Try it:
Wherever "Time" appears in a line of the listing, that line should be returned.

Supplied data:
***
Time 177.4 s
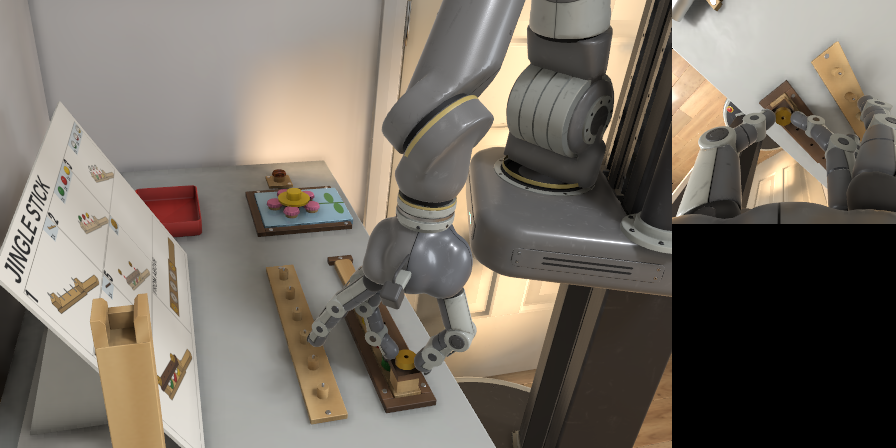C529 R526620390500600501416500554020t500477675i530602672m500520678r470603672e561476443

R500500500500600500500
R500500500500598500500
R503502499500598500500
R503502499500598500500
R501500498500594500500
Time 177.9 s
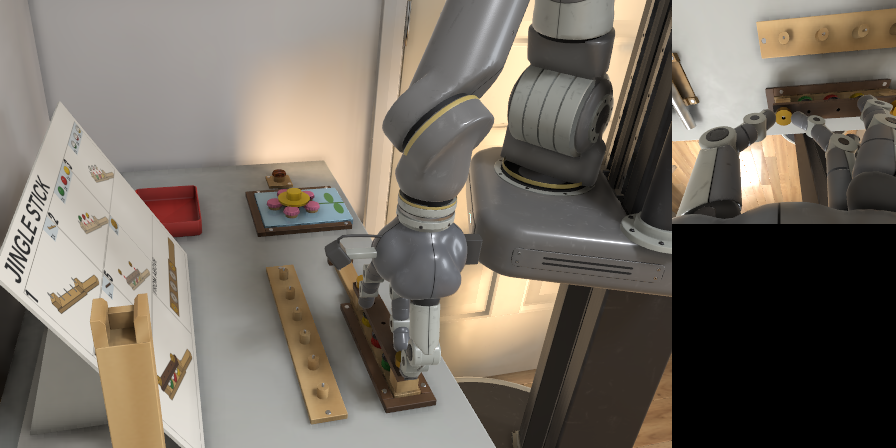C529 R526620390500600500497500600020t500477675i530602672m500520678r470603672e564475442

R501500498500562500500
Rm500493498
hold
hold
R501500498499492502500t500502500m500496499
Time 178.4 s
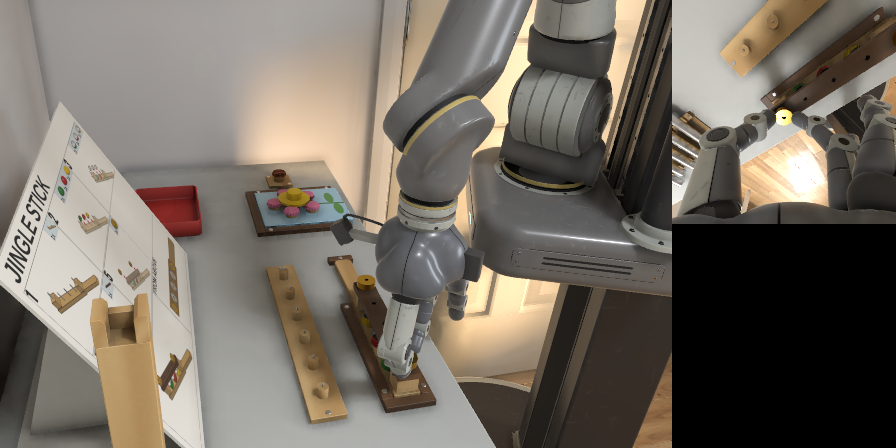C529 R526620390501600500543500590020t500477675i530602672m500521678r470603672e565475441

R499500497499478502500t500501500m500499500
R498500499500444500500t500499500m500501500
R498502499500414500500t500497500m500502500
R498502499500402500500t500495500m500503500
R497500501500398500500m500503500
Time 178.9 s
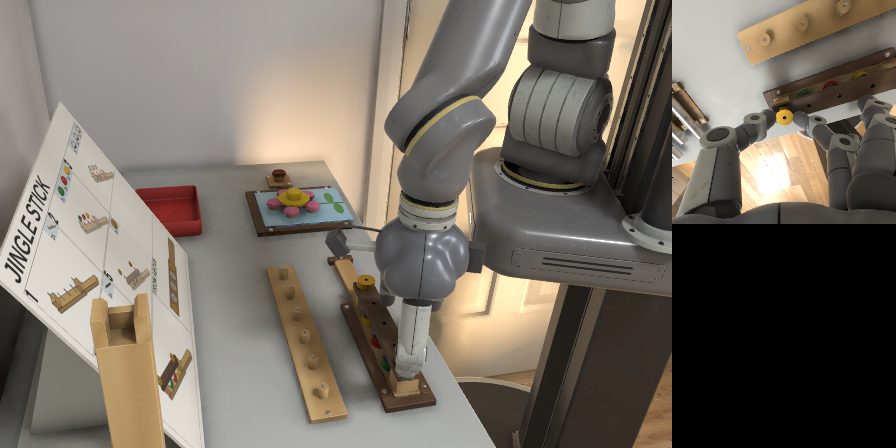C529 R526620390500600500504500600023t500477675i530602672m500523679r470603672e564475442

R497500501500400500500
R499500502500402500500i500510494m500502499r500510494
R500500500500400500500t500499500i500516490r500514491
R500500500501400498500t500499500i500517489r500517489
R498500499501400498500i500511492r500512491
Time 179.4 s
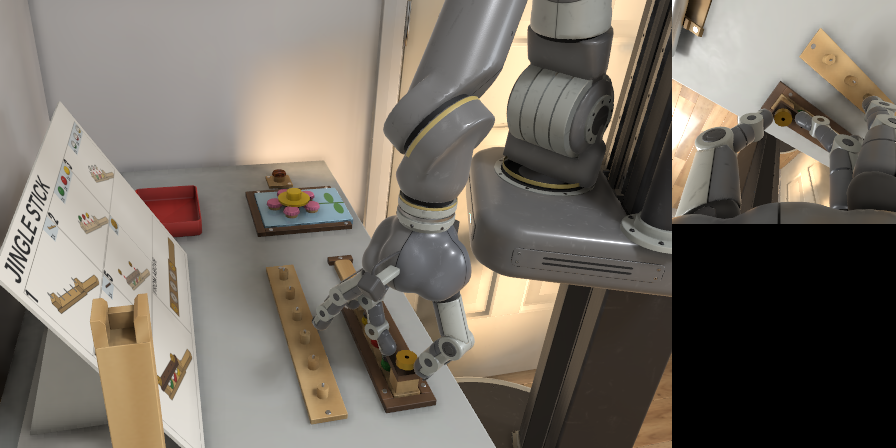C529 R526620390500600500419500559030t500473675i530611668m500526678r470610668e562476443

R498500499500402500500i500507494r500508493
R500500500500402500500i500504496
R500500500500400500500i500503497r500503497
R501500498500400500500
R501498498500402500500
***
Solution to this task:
Time 177.4 s
Time 177.9 s
Time 178.4 s
Time 178.9 s
Time 179.4 s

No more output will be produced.